Section 4(1) of the Limitation of Actions Act limits an action founded on contract to six (6) years. I have, however, found that there was no valid contract. The respondent’s claim according to the plaint is one for the transfer of his 3 acres acquired by the appellant and amalgamated with the latter’s parcel at Katheri farm to form Plot No. 1160. It is in my opinion an action to recover land in terms of section 7 of the Limitation of Actions Act must be brought within twelve (12) years from the date on which the right of action occurred.
Having found that there was no valid contract to transfer the suit land to the appellant it follows that the cause of action occurred in 1979 when the alleged transfer took place. This suit was instituted on 7th January 1997, some fifteen (15) years after the respondent parted with his 3 acres to the appellant, clearly outside the period of limitation for recovery of land. The respondent, accordingly, was barred from instituting the suit.
The role of Katheri Farmers Co. Ltd was limited only to facilitation of the acquisition of Kisima farm. The ultimate agreement whether to exchange the land and the shares remained firmly with the parties herein. Katheri Farmers Co. Ltd cannot be held responsible for the failure to acquire Kisima farm as the same was due to the change of mind of the owner(s) of Kisima farm.
Finally, there is no dispute that the suit land is agricultural land situated within a land control area. By dint of section 6(1) (a) of the Land Control Act the parties ought to have obtained a consent from the land control board of the area. Section 6(1) (a) of the Land Control Act provides:-
“6. (1) Each of the following transactions –
(a)The sale, transfer, lease, mortgage, exchange, partition or other disposal of or dealing with any agricultural land which is situated within a land control area:
(b)………………………………………………………………..
(c)The issue, sale, transfer, mortgage or any other disposal of or dealing with any shares in private company or co-operative society which for the time being owns agricultural land situated within a land control area,
Is void for all purposes unless the land control board for the land control area or division in which the land is satiated has given its consent in respect of that transaction in accordance with this Act”(emphasis supplied).
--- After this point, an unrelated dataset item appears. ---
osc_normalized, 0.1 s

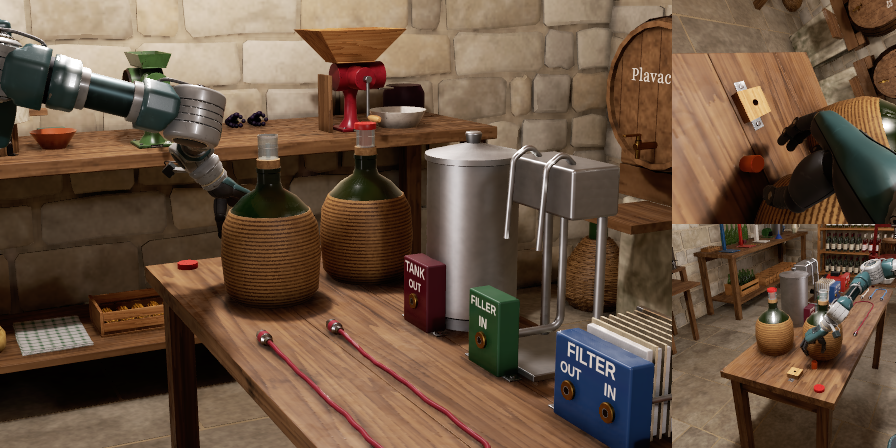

There is no doubt that the requisite consent was not obtained from the relevant board.
For that reason alone the transaction was void. In such a case section 7 of the Land Control Act provides that if any money or valuable consideration has been paid, the same is recoverable as a debt by the person from whom it was passed to the recipient subject to section 22 of that Act. Section 22 makes it a criminal offence for any person who receives the money or enters into or remains in possession of land the subject of a void contract. Recovery of the consideration provided for under section 7 of the Land Control Act must be done within the period limited by the statute.
For all the reasons stated in this judgment I find that the trial court fell into grave error of law and fact by awarding three (3) acres from PLOT NO. 1160 KATHERI to the respondent. The appeal is allowed and the judgment of the trial court set aside.
I award costs of this appeal and in the lower court the appellant.
Dated and delivered at Meru this 29th . day of April 2008.